Biographical details
- Born: April 3, 1966 (age 60) Oneida, New York, U.S.

Playing career
- 1984–1988: Le Moyne
- 1988: Rheineck Sea Horses
- Position: Forward

Coaching career (HC unless noted)
- 1988–1990: Hamilton (assistant)
- 1990–1992: Syracuse (GA)
- 1992–1997: Le Moyne
- 1997–2000: Albany
- 2000–2004: Loyola (MD)

= Scott Hicks (basketball) =

American basketball coach (born 1966)

Scott Hicks (born April 3, 1966) is an American former college basketball coach. He was head coach at Le Moyne College, University at Albany, SUNY and Loyola University Maryland.

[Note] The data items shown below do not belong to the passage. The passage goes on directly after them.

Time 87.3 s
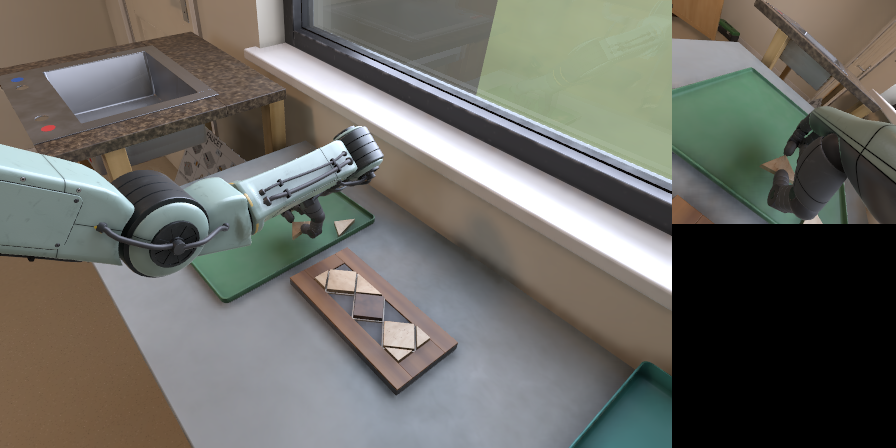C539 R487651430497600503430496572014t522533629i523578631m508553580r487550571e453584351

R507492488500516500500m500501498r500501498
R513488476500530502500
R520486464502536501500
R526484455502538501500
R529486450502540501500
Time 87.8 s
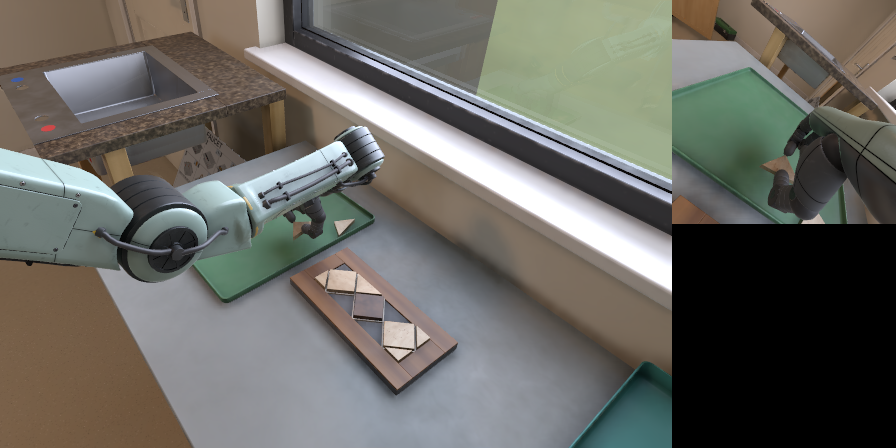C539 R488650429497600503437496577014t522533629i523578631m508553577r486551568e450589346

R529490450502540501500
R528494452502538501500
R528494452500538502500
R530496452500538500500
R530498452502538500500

Hicks came to Le Moyne as a student-athlete in 1984 to play for coach John Beilein. He was a four-year letterman for the Dolphins, leading the team to the East Regional of 1988 NCAA Division II men's basketball tournament. Following his college career, he played professionally for the Rheineck Sea Horses in New Zealand. He received his first college coaching job as an assistant at Hamilton College, where he served from 1988 to 1990. He then obtained a master's degree in higher education administration from Syracuse University, where he also served as a graduate assistant for the men's basketball team.

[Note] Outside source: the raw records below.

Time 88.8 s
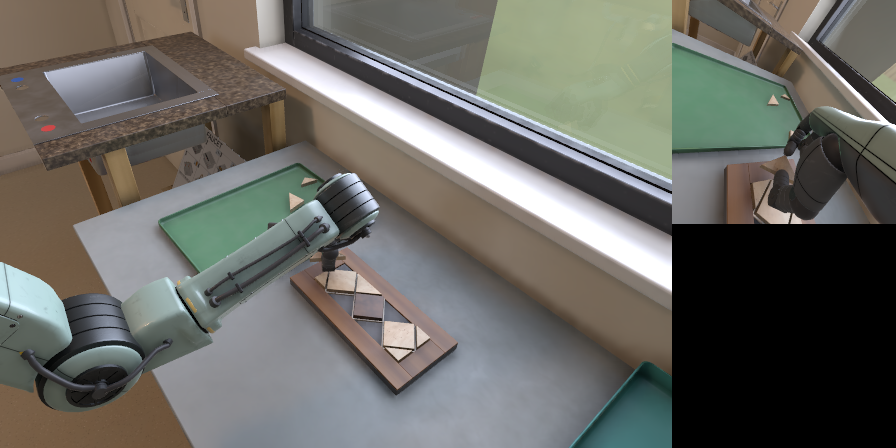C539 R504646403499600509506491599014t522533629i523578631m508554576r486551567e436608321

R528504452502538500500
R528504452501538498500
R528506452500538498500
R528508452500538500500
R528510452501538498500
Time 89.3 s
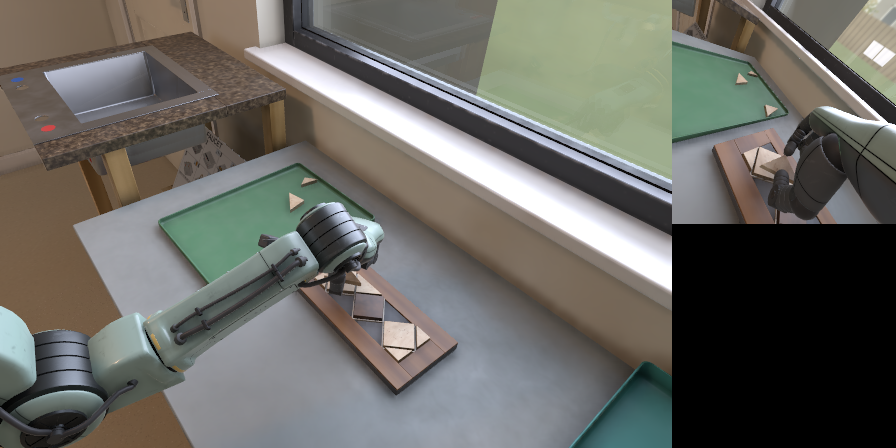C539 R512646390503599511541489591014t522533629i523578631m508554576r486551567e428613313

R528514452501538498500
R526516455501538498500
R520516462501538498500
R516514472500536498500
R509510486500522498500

In 1992, Hicks was hired by his alma mater as the youngest head men's basketball coach in the NCAA at age 26. He spent five seasons at Le Moyne, compiling a five-year record of 87–56. In 1997, Hicks was hired as head coach at Albany as the school was making a move from Division II to Division I status. Hicks led the Great Danes through the division transition process and led the team to an 11–17 record in its first season as a Division I independent in 1999–2000. He then left for the head coaching position at Loyola in Baltimore, Maryland.

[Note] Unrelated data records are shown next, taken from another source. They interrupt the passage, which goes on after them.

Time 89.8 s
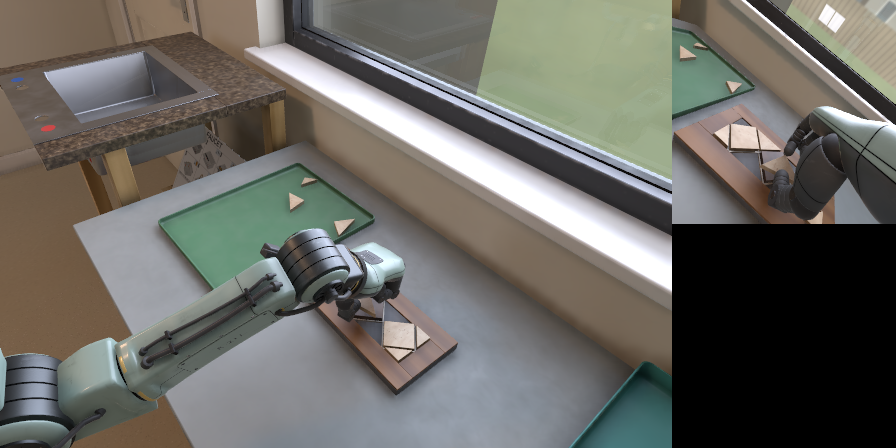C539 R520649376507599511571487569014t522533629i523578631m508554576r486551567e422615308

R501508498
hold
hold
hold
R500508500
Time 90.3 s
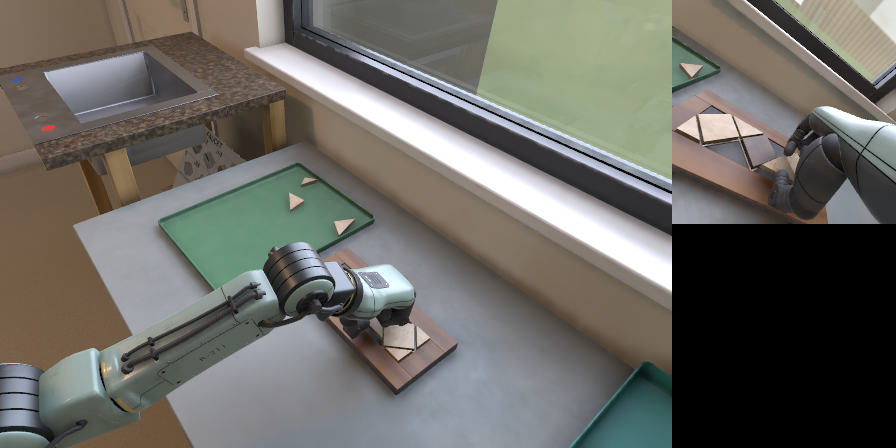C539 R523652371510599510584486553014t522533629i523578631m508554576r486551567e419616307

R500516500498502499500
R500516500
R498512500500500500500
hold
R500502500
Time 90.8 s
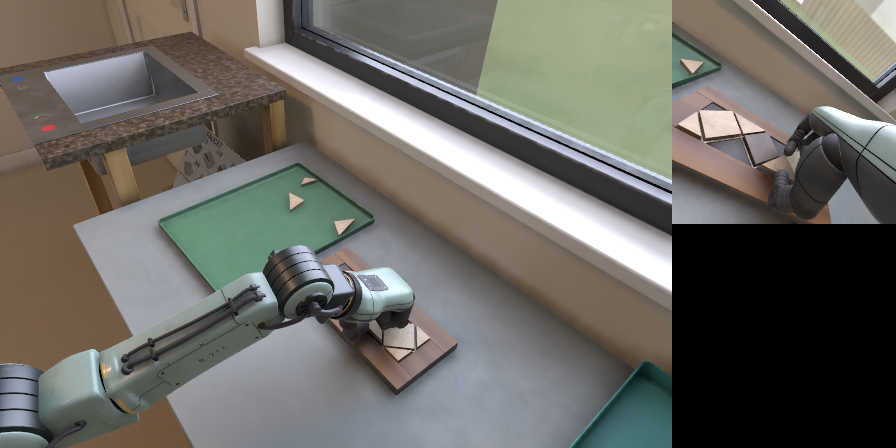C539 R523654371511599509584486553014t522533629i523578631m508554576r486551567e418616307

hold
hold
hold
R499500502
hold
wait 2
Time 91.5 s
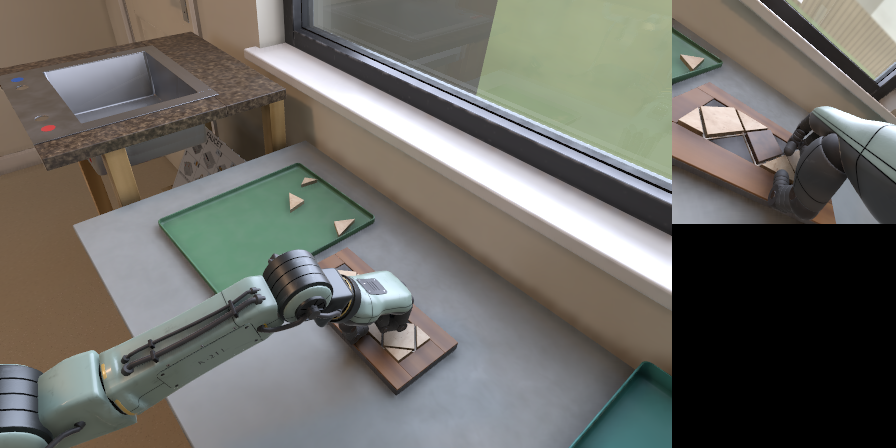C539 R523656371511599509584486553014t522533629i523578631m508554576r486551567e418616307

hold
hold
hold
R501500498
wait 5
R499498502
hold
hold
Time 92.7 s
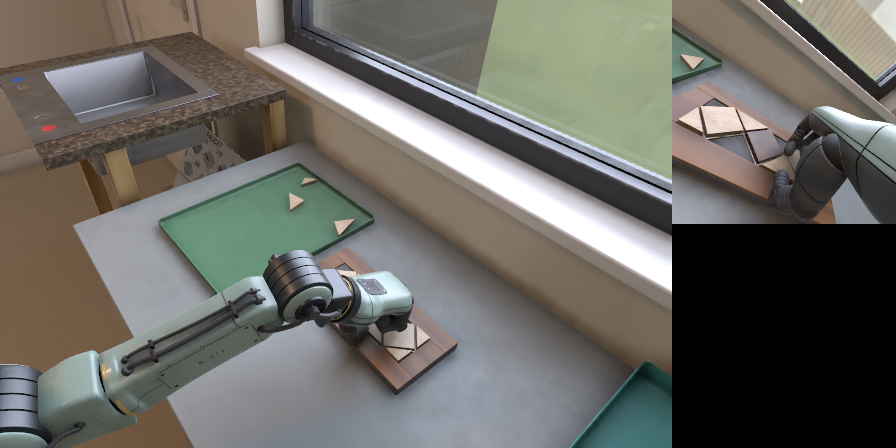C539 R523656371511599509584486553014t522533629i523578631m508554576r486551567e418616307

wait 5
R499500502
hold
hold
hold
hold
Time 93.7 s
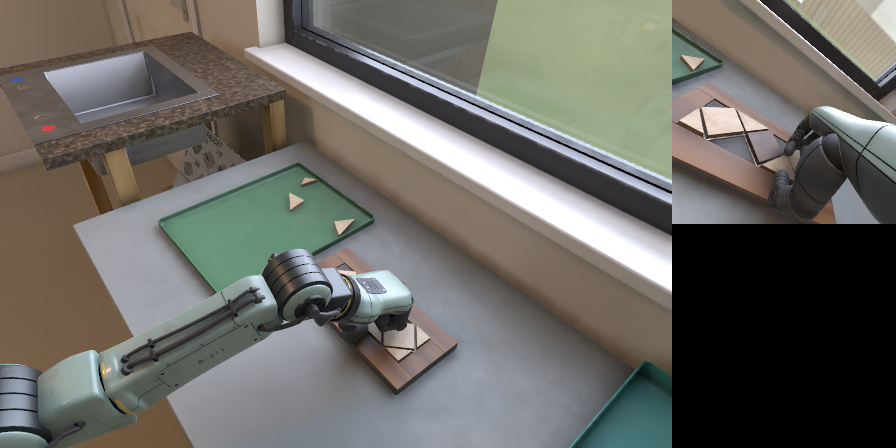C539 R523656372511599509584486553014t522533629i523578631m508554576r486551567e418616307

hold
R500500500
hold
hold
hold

Hicks spent four seasons at the helm of the Greyhounds, compiling a record of 16–97. The 2003–04 season was a particularly dismal one for Hicks and the Greyhounds. The team suffered a 31-game losing streak that began the previous season, going a year and 10 days between wins, and nearly matched the NCAA futility record of 33 straight losses. Hicks was fired after his team went 1–27 for the season.